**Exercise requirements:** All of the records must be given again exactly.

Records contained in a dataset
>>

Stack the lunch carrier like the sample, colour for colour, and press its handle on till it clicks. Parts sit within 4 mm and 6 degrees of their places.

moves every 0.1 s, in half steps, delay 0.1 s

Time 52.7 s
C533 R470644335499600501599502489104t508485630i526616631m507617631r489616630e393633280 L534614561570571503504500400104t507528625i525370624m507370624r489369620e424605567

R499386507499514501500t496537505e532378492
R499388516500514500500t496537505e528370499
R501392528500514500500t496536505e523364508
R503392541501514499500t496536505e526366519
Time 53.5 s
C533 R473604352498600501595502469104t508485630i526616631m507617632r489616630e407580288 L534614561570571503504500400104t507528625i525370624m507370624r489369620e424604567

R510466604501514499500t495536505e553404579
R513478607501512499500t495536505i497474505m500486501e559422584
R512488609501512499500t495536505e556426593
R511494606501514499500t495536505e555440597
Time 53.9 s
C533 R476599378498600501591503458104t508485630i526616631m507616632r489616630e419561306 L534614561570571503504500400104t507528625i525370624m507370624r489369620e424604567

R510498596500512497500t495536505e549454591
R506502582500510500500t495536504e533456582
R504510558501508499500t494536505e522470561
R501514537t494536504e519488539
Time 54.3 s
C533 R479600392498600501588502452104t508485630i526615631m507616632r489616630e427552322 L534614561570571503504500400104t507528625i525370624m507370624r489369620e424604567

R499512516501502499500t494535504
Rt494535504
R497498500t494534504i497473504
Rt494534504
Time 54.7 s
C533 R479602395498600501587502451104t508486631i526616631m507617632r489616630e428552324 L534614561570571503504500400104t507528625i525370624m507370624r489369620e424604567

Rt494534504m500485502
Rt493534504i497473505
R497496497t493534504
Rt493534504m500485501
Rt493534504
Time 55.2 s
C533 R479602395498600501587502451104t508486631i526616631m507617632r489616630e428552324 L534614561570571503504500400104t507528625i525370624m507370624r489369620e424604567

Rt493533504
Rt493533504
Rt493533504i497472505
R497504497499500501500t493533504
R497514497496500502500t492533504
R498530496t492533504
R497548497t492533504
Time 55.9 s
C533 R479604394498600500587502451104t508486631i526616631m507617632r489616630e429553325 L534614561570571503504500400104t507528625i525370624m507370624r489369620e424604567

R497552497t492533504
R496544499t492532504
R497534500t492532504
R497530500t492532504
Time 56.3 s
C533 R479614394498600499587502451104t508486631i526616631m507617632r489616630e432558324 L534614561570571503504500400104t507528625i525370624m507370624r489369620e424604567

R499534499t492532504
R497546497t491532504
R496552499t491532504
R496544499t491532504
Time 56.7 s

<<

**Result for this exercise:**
Stack the lunch carrier like the sample, colour for colour, and press its handle on till it clicks. Parts sit within 4 mm and 6 degrees of their places.

moves every 0.1 s, in half steps, delay 0.1 s

Time 52.7 s
C533 R470644335499600501599502489104t508485630i526616631m507617631r489616630e393633280 L534614561570571503504500400104t507528625i525370624m507370624r489369620e424605567

R499386507499514501500t496537505e532378492
R499388516500514500500t496537505e528370499
R501392528500514500500t496536505e523364508
R503392541501514499500t496536505e526366519
Time 53.5 s
C533 R473604352498600501595502469104t508485630i526616631m507617632r489616630e407580288 L534614561570571503504500400104t507528625i525370624m507370624r489369620e424604567

R510466604501514499500t495536505e553404579
R513478607501512499500t495536505i497474505m500486501e559422584
R512488609501512499500t495536505e556426593
R511494606501514499500t495536505e555440597
Time 53.9 s
C533 R476599378498600501591503458104t508485630i526616631m507616632r489616630e419561306 L534614561570571503504500400104t507528625i525370624m507370624r489369620e424604567

R510498596500512497500t495536505e549454591
R506502582500510500500t495536504e533456582
R504510558501508499500t494536505e522470561
R501514537t494536504e519488539
Time 54.3 s
C533 R479600392498600501588502452104t508485630i526615631m507616632r489616630e427552322 L534614561570571503504500400104t507528625i525370624m507370624r489369620e424604567

R499512516501502499500t494535504
Rt494535504
R497498500t494534504i497473504
Rt494534504
Time 54.7 s
C533 R479602395498600501587502451104t508486631i526616631m507617632r489616630e428552324 L534614561570571503504500400104t507528625i525370624m507370624r489369620e424604567

Rt494534504m500485502
Rt493534504i497473505
R497496497t493534504
Rt493534504m500485501
Rt493534504
Time 55.2 s
C533 R479602395498600501587502451104t508486631i526616631m507617632r489616630e428552324 L534614561570571503504500400104t507528625i525370624m507370624r489369620e424604567

Rt493533504
Rt493533504
Rt493533504i497472505
R497504497499500501500t493533504
R497514497496500502500t492533504
R498530496t492533504
R497548497t492533504
Time 55.9 s
C533 R479604394498600500587502451104t508486631i526616631m507617632r489616630e429553325 L534614561570571503504500400104t507528625i525370624m507370624r489369620e424604567

R497552497t492533504
R496544499t492532504
R497534500t492532504
R497530500t492532504
Time 56.3 s
C533 R479614394498600499587502451104t508486631i526616631m507617632r489616630e432558324 L534614561570571503504500400104t507528625i525370624m507370624r489369620e424604567

R499534499t492532504
R497546497t491532504
R496552499t491532504
R496544499t491532504
Time 56.7 s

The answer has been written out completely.